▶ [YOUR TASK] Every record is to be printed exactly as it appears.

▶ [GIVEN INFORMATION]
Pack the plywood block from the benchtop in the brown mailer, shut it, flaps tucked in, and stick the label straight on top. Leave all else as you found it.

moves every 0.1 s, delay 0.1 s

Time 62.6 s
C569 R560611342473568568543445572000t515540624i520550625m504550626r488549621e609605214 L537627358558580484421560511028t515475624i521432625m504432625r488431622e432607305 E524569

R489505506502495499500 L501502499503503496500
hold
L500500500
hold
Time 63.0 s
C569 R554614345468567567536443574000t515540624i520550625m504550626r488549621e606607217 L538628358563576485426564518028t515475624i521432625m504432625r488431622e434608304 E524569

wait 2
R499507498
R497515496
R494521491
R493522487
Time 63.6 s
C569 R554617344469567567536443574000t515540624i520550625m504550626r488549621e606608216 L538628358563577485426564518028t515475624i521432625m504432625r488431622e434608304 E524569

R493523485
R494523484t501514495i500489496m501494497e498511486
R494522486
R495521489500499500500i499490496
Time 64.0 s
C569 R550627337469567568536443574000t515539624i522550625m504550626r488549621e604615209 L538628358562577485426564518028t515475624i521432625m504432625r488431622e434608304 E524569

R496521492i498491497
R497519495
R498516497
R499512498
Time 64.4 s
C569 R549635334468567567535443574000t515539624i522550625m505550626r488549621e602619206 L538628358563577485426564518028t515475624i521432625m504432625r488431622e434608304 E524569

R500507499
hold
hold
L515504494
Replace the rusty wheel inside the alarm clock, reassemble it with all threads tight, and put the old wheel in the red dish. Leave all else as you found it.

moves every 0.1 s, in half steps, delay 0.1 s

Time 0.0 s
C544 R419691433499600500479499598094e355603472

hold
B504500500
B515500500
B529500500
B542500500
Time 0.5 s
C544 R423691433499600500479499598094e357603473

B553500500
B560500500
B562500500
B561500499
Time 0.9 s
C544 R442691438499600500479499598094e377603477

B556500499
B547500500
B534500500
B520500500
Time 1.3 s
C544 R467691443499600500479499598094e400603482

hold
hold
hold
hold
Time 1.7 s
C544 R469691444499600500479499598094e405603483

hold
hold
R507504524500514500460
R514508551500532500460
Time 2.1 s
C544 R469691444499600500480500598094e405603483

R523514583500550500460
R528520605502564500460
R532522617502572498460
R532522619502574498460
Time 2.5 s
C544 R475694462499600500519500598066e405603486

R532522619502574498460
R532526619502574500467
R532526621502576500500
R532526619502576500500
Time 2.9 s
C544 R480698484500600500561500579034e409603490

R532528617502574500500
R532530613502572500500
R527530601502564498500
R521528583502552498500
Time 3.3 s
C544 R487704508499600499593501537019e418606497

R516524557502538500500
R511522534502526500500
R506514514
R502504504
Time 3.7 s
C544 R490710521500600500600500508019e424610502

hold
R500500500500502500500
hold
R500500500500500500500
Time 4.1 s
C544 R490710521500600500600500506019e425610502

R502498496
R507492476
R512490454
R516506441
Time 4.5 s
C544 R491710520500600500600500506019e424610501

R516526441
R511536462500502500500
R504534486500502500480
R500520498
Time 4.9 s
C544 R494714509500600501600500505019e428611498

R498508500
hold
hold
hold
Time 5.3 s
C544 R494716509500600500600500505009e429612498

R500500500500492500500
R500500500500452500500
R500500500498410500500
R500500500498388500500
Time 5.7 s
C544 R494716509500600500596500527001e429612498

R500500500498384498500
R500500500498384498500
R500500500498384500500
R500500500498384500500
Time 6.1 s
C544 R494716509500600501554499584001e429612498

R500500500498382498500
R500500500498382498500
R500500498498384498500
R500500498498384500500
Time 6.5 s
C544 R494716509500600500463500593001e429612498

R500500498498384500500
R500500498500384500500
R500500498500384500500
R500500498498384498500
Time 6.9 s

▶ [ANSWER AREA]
Pack the plywood block from the benchtop in the brown mailer, shut it, flaps tucked in, and stick the label straight on top. Leave all else as you found it.

moves every 0.1 s, delay 0.1 s

Time 62.6 s
C569 R560611342473568568543445572000t515540624i520550625m504550626r488549621e609605214 L537627358558580484421560511028t515475624i521432625m504432625r488431622e432607305 E524569

R489505506502495499500 L501502499503503496500
hold
L500500500
hold
Time 63.0 s
C569 R554614345468567567536443574000t515540624i520550625m504550626r488549621e606607217 L538628358563576485426564518028t515475624i521432625m504432625r488431622e434608304 E524569

wait 2
R499507498
R497515496
R494521491
R493522487
Time 63.6 s
C569 R554617344469567567536443574000t515540624i520550625m504550626r488549621e606608216 L538628358563577485426564518028t515475624i521432625m504432625r488431622e434608304 E524569

R493523485
R494523484t501514495i500489496m501494497e498511486
R494522486
R495521489500499500500i499490496
Time 64.0 s
C569 R550627337469567568536443574000t515539624i522550625m504550626r488549621e604615209 L538628358562577485426564518028t515475624i521432625m504432625r488431622e434608304 E524569

R496521492i498491497
R497519495
R498516497
R499512498
Time 64.4 s
C569 R549635334468567567535443574000t515539624i522550625m505550626r488549621e602619206 L538628358563577485426564518028t515475624i521432625m504432625r488431622e434608304 E524569

R500507499
hold
hold
L515504494
Replace the rusty wheel inside the alarm clock, reassemble it with all threads tight, and put the old wheel in the red dish. Leave all else as you found it.

moves every 0.1 s, in half steps, delay 0.1 s

Time 0.0 s
C544 R419691433499600500479499598094e355603472

hold
B504500500
B515500500
B529500500
B542500500
Time 0.5 s
C544 R423691433499600500479499598094e357603473

B553500500
B560500500
B562500500
B561500499
Time 0.9 s
C544 R442691438499600500479499598094e377603477

B556500499
B547500500
B534500500
B520500500
Time 1.3 s
C544 R467691443499600500479499598094e400603482

hold
hold
hold
hold
Time 1.7 s
C544 R469691444499600500479499598094e405603483

hold
hold
R507504524500514500460
R514508551500532500460
Time 2.1 s
C544 R469691444499600500480500598094e405603483

R523514583500550500460
R528520605502564500460
R532522617502572498460
R532522619502574498460
Time 2.5 s
C544 R475694462499600500519500598066e405603486

R532522619502574498460
R532526619502574500467
R532526621502576500500
R532526619502576500500
Time 2.9 s
C544 R480698484500600500561500579034e409603490

R532528617502574500500
R532530613502572500500
R527530601502564498500
R521528583502552498500
Time 3.3 s
C544 R487704508499600499593501537019e418606497

R516524557502538500500
R511522534502526500500
R506514514
R502504504
Time 3.7 s
C544 R490710521500600500600500508019e424610502

hold
R500500500500502500500
hold
R500500500500500500500
Time 4.1 s
C544 R490710521500600500600500506019e425610502

R502498496
R507492476
R512490454
R516506441
Time 4.5 s
C544 R491710520500600500600500506019e424610501

R516526441
R511536462500502500500
R504534486500502500480
R500520498
Time 4.9 s
C544 R494714509500600501600500505019e428611498

R498508500
hold
hold
hold
Time 5.3 s
C544 R494716509500600500600500505009e429612498

R500500500500492500500
R500500500500452500500
R500500500498410500500
R500500500498388500500
Time 5.7 s
C544 R494716509500600500596500527001e429612498

R500500500498384498500
R500500500498384498500
R500500500498384500500
R500500500498384500500
Time 6.1 s
C544 R494716509500600501554499584001e429612498

R500500500498382498500
R500500500498382498500
R500500498498384498500
R500500498498384500500
Time 6.5 s
C544 R494716509500600500463500593001e429612498

R500500498498384500500
R500500498500384500500
R500500498500384500500
R500500498498384498500
Time 6.9 s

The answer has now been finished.